Application of new skin equivalents is a straightforward proposition
Application of new skin equivalents is a straightforward proposition
Here’s one practitioner’s step-by-step guide
(Editor’s note: A few years ago, bioengineered skin equivalents were considered in the realm of science fiction. But last month, in the first of a two-part series, we highlighted the rapid growth of this new treatment methodology. In this issue, we describe how one such product is administered.)When the patient presented to Morton Altman, DPM, in Palm City, FL, the outlook wasn’t good. The man had a venous leg ulcer on the right medial malleolus that had been present on and off for 30 years. Skin grafting had been unsuccessful, and the wound periodically broke down. The man’s wife, a nurse, rendered consistent care, and the patient was reportedly conscientious in caring for his wound, which measured approximately 7 cm x 5 cm.

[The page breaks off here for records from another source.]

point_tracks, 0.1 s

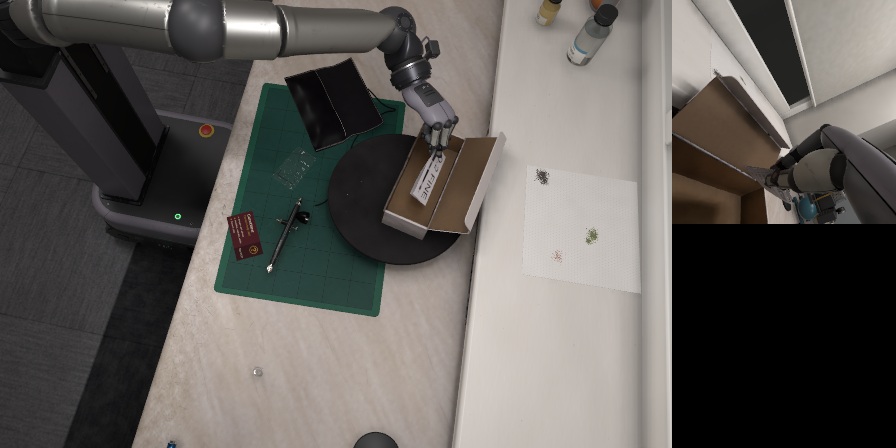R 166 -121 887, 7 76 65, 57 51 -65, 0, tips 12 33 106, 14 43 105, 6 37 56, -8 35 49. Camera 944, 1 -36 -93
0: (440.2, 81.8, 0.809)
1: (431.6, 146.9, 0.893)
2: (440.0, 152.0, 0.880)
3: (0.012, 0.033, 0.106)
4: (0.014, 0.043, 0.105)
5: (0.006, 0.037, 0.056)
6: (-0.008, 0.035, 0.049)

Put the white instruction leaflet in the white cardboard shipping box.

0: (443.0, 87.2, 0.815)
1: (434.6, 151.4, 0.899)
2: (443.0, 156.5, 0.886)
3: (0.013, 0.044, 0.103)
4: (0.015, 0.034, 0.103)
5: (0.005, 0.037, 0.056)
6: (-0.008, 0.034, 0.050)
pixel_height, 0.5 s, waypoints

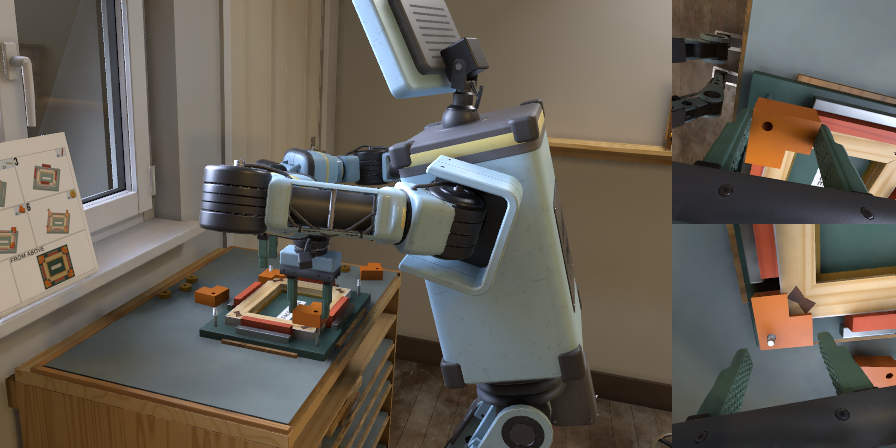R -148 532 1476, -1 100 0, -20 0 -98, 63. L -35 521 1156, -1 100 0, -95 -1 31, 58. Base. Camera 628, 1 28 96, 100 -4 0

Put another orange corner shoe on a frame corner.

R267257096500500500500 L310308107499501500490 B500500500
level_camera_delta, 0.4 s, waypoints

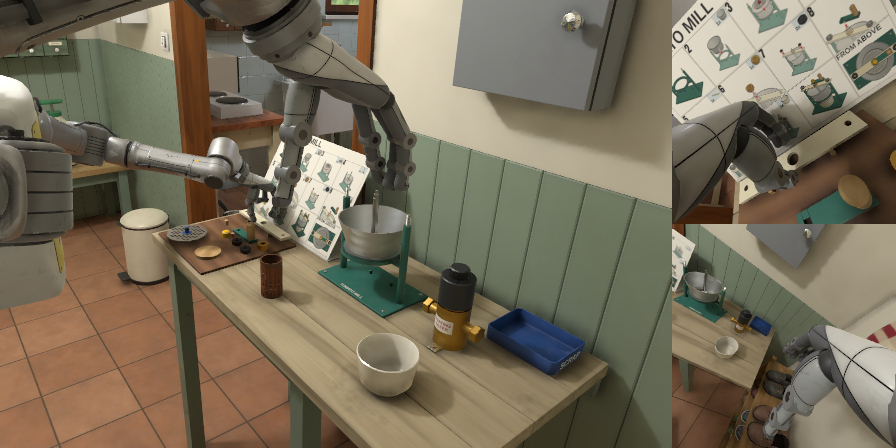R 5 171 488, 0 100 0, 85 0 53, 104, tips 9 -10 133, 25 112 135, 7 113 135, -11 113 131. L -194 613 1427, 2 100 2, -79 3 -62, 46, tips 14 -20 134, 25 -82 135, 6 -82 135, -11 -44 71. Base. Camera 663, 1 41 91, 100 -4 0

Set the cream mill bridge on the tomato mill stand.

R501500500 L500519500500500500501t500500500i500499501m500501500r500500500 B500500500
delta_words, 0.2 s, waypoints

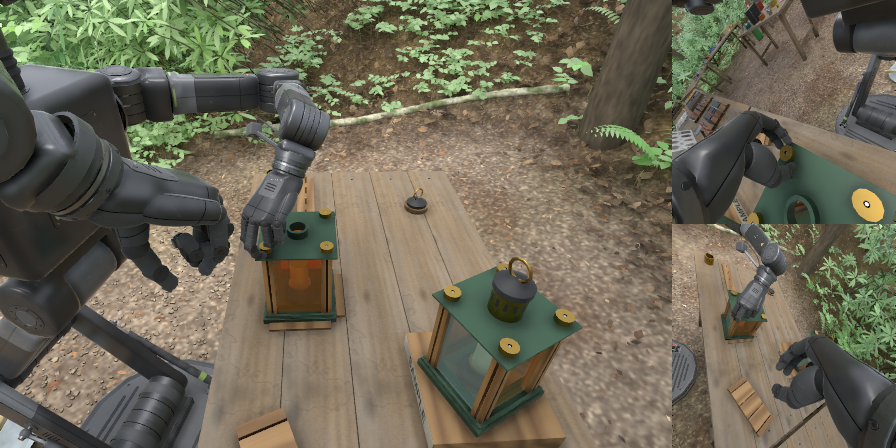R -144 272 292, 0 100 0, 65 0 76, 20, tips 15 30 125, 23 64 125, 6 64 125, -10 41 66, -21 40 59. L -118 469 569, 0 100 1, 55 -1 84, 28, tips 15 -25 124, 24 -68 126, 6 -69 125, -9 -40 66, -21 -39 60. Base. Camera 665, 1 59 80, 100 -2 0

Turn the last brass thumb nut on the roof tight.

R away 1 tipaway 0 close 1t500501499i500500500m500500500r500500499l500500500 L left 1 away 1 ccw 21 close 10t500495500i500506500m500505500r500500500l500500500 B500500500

As an alternative to failed curative techniques, Altman applied Apligraf, a skin equivalent manufactured by Organogenesis in Canton, MA, to the wound and re-examined it after four days. He was unsure of the results, so he recovered it and checked again three weeks later. A very thin membrane of skin appeared to have formed over the wound. At four weeks, a dried scab ringed the wound, which had decreased in size. The wound’s edges had developed a black eschar, which Altman clipped off. At about six weeks, the last of the scab came off, revealing healthy skin.
Altman’s clinical trial experience with Apligraf, described as a full-thickness allographic skin substitute that includes both dermal and epidermal components, includes two trials: one involving patients with venous leg ulcers, and the other for patients with diabetic foot ulcers.
Apligraf is approved for use in Canada and Australia, but not yet in the United States. The federal Food and Drug Administration is currently reviewing the product’s premarket approval application for the treatment of venous ulcers. The company reports that Apligraf has been used on more than 500 patients. (For details of other products and their statuses, see chart, p. 14.)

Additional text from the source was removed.